« …des hommes et des hommes » est le titre d’un livre collectif – treize auteurs d’ici et d’ailleurs – paru chez LEGS ÉDITION dans sa collection Textes courts en octobre 2018. En 150 pages, chacun de ces écrivains donne forme à la figure du père peu présente dans le corpus littéraire haïtien.
L’idée de ce livre, s’il faut bien comprendre la note de la quatrième de couverture, est de mettre en évidence le rapport au père. Il s’agit entre autres de décrire et d’écrire « le mode de filiation, la distance ou les liens, l’héritage symbolique et la construction de soi à travers la figure paternelle. » Qu’évoque le père dans l’imaginaire de ces écrivains ? Comment la littérature appréhende-t-elle l’objet et/ou le sujet du père ? En plus de suggérer les formes de (ré)appropriation de son image, les textes proposent aussi des modes de construction de soi et de l’autre dans un rapport de va-et-vient inscrivant, du coup, l’altérité dans une mouvance discontinue de ressemblance et de conciliation des contraires.
Paru sous la direction de Dieulermesson Petit Frère, « …des hommes et des ombres » regroupe treize récits les uns plus intéressants que les autres qui disent le bonheur de vivre et d’exister dans l’environnement familial, le regret de ne pouvoir profiter des plaisirs de l’enfance. Ils (ces récits) rassemblent des tranches de vie, des souvenirs d’enfance et donnent corps à des voix cachées en chacun de nous dès lors que nous avions compris, tel que le suggère le titre du texte de Guy Régis Junior, que notre père est une ombre, un être effacé difficile ou impossible à voir et à inventer. À lire ces histoires, on est comme invités à sortir de soi pour se réconcilier avec soi et réapprendre à vivre avec ce qui nous a toujours été perçu comme un manque.
Des enfants sans père, il en existe certainement. Et le père dans ce livre peut être une présence-absence, une ombre – non pas dans le sens d’un ange-gardien mais plutôt une présence futile. Le rapport au père est donné à voir sous plusieurs jours : affectif ou tendre, conflictuel ou amer, autoritaire ou une sorte de rendez-vous manqués ou ratés.

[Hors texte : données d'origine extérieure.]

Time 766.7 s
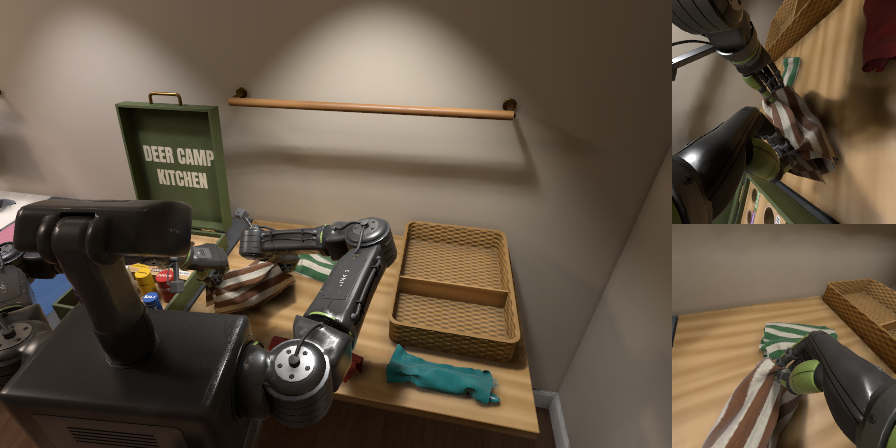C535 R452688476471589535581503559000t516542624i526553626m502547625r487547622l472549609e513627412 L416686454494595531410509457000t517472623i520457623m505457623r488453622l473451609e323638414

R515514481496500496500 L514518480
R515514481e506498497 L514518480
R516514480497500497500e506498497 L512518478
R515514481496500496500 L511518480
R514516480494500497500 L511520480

Jean Watson Charles, dans « Le goût des ombres » par exemple, évoque ce rendez-vous manqué avec le père qui part « en terre voisine, cette terre de tous les crimes et de toutes les souffrances » (p. 25) sans espoir de retour, laissant derrière lui la petite Mathilde gardant en elle « le souvenir d’un père qu’elle croyait connaître » (p. 25). Dans « Mon père, ce héros » de Yanick Lahens, c’est la figure du père autoritaire et brutal qui est dessiné. Autant d’images, de souvenirs et de figurations de cet être généralement perçu comme le symbole de l’ordre et de l’assurance dans la perception sociale haïtienne. Si Mirline Pierre fustige l’irresponsabilité de son père, absent à sa naissance mais avec qui elle développera, sans le savoir, un rapport compliqué et regrettable par la suite, Sybille Claude revient sur l’enfance heureuse de cette petite fille qui a grandi à l’ombre protectrice de ce père adoré. Et de l’autre, Louis-Philippe Dalembert et Franz Benjamin mettent en scène chacun un père qui s’adresse à ses enfants. Le premier n’ayant rien reçu de son propre père essaie de s’inventer lui-même la paternité juste pour essayer de combler son fils. Le second fait le bilan de sa vie après avoir vu les enfants grandir et se demande au soir de sa vie s’il a été un bon père.
« …des hommes et des ombres » est donc un livre-témoin des relations de soi à l’autre et du vivre-ensemble au-delà des différences.
Les auteurs : Franz Benjamin, Jean Watson Charles, Sybille Claude, Louis-Philippe Dalembert, Marie-Josée Desvignes ; Yanick Lahens ; Jean-Robert Léonidas ; Stéphane Martelly ; Dieulermesson Petit Frère ; Mirlinr Pierre, Guy Régis Jr, Évelyne Trouillot, Gary Victor.